Her family helped establish our country. They fought in the Revolutionary War, the Civil War, the War of 1812 (which Canadians tell us we lost), the Spanish-American War, and World War II. Various family root stocks settled in parts of Delaware, Maryland, New Jersey, and Pennsylvania in the 200 years before her birth. They produced a lineage that was strong and resilient.
After the birth of two brothers, she was a surprise and a great gift to her parents, having been born on their sixth anniversary.
Although some would call her unconventional, she was fun-loving. She and her brothers played ukuleles, sang, and put on skits in the family living room. When wallpaper was stripped to be replaced, they drew cartoons on the plaster walls. I can fondly remember seeing them when I was a young child and that wallpaper was removed again. But those skits used to embarrass me horribly when I was a sophisticated teenager. I think I know where any creative juices I may possess came from.
Good at math and supremely well-read, most people assumed she had a college degree. She certainly had a life degree and was one of the most articulate people I’ve ever known.
Men’s heads turned when they saw her. She was beautiful as well as personable. And unfailingly pleasant. A positive person when life threw her lemons. And she caught a lot of them.
She made history when she became a Sergeant Major in the US Marine Corps during World War II. Up to this time, the Marines were the last bastion of males only among the services. She was:
• among the first of eight women to be sworn into the Corps in Philadelphia.;
• in the first class of Women Marines to be trained at Hunter College;
• chosen with thirteen other women out of hundreds in her boot camp group to attend the inaugural class of Women Marines in First Sergeant’s school;
• one of the first Women Marines to appear in uniform in Philadelphia. It caused quite a stir, and was featured in the local newspaper;
• the first of four women to make First Sergeant;
• the first woman to replace a male First Sergeant.

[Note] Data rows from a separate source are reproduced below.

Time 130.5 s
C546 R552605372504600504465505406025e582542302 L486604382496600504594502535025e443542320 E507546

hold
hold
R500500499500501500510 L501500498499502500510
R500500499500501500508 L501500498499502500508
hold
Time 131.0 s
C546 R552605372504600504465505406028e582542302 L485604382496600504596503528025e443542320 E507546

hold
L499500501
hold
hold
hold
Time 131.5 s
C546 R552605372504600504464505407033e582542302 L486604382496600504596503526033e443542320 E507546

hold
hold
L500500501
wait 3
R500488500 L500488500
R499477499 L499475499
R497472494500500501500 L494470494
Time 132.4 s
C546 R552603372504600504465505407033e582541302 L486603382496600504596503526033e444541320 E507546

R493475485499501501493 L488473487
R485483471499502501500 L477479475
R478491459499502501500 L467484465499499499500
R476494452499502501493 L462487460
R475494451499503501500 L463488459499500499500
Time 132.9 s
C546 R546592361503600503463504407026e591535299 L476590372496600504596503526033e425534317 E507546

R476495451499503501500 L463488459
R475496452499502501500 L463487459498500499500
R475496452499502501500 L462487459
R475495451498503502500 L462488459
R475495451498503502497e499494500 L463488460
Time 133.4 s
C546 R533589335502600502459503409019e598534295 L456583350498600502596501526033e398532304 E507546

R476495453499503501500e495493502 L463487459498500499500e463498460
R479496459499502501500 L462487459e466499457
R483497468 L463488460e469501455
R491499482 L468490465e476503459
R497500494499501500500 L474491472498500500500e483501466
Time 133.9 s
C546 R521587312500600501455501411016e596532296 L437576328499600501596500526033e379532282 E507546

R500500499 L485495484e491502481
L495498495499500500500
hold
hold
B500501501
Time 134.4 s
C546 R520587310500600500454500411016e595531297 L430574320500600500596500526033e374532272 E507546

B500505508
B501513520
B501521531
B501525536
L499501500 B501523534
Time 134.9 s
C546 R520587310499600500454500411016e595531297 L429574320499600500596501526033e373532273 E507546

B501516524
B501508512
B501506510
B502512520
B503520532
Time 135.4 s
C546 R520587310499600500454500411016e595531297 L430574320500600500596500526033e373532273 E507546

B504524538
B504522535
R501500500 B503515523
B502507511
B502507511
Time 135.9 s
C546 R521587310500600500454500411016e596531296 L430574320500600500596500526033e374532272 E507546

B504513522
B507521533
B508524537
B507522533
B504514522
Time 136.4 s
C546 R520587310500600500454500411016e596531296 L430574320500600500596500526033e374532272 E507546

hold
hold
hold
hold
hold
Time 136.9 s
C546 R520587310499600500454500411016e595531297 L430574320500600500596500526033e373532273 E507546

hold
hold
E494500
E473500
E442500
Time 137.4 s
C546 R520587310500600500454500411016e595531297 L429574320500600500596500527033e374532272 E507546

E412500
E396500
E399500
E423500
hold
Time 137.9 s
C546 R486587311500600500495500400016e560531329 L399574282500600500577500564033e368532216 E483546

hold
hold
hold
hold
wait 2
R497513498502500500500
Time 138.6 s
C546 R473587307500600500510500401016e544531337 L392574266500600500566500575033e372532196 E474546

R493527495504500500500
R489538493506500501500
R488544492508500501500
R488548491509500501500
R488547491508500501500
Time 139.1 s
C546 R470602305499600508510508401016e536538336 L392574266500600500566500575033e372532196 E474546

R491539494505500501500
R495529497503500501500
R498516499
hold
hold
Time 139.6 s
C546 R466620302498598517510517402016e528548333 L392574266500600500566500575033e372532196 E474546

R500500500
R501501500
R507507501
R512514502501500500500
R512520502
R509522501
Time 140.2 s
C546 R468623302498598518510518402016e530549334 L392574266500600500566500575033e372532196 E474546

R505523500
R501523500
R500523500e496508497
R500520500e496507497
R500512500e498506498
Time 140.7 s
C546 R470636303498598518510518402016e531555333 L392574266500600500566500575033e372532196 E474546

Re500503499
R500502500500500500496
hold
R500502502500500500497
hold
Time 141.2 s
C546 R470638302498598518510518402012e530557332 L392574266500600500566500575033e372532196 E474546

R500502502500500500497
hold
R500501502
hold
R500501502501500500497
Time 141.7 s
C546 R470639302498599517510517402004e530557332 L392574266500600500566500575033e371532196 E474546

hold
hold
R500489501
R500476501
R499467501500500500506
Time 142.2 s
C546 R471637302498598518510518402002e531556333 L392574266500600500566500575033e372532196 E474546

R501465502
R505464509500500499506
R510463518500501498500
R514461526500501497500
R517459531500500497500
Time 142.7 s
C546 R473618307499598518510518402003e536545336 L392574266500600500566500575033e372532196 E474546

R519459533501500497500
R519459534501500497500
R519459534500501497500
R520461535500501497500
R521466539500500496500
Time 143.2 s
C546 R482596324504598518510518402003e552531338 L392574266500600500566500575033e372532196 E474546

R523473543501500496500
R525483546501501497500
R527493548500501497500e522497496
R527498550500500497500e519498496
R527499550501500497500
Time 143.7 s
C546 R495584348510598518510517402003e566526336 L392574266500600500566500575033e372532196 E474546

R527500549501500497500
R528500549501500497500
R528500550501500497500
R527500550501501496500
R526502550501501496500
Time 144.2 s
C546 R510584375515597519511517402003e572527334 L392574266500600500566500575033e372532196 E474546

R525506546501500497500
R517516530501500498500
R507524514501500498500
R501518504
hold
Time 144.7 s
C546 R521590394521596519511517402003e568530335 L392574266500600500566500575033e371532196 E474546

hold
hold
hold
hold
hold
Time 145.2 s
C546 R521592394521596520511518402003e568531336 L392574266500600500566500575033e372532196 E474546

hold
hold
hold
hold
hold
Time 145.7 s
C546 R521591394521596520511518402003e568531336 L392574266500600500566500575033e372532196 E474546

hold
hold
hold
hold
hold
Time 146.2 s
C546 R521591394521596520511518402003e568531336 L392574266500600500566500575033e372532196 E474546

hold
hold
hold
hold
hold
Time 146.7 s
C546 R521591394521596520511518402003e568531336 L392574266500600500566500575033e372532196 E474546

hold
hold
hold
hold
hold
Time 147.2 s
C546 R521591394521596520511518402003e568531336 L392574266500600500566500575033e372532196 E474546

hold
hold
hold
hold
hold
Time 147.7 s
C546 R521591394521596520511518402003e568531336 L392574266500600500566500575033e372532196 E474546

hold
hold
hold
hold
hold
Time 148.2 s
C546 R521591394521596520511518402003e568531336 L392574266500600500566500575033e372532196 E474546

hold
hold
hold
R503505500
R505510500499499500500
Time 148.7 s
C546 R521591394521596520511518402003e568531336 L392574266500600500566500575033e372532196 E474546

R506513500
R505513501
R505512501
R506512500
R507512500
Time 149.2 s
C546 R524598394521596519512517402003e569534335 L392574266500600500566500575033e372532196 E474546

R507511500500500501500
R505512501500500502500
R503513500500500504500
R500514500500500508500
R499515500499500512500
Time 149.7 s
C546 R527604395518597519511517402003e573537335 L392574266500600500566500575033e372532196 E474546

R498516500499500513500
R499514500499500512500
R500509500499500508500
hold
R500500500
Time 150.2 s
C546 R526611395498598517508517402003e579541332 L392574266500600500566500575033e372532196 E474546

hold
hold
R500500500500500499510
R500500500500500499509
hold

She was highly intelligent, even though she never finished high school. One of her greatest accomplishment was to see me do well in school and graduate. Assignments were pored over and she constantly encouraged me to be “better” than she was. She was chest-thumpingly proud when her only child got a B.Sc. in Chemistry and an MBA from The Wharton School. It was perilous for anyone who might have asked how her child was doing during that time.
She was an indefatigable single mom, who took care of me, her invalid mother, her father and ran the household like a Marine. She somehow managed to balance everything while maintaining her equilibrium. And her sense of humor.
Our family lost her in 1985. The world lost an unheralded heroine who paved the way for others. I still miss her and can never thank her enough for the impact she had on my life.
Her name was Irene Helen. And she was my Mom, the Marine. Happy Birthday to the USMC!
6 thoughts on “Her Name Was Irene Helen”
Outstanding! Thank you for sharing.
Bill St Clair
Thanks, Bill! She had quite a life.
How are you and yours doing?
To me, a migrant, this is the shinning example of what is a true American. Intelligent, capable, caring to the point of being a hero and, oh yes, always with good humor.
Thank you for sharing. I believe you also inherited her sense of humor : “It was perilous for anyone who might have asked how her child was doing during that time.” Lol.
What a beautiful tribute. Sorry I was late to the party to read.
Better late than never, JoAnn! Thanks for your kind words. Hope you’re doing well through all this craziness.
Reblogged this on Women Marines Association and commented:
Part of our history. As women, as Marines.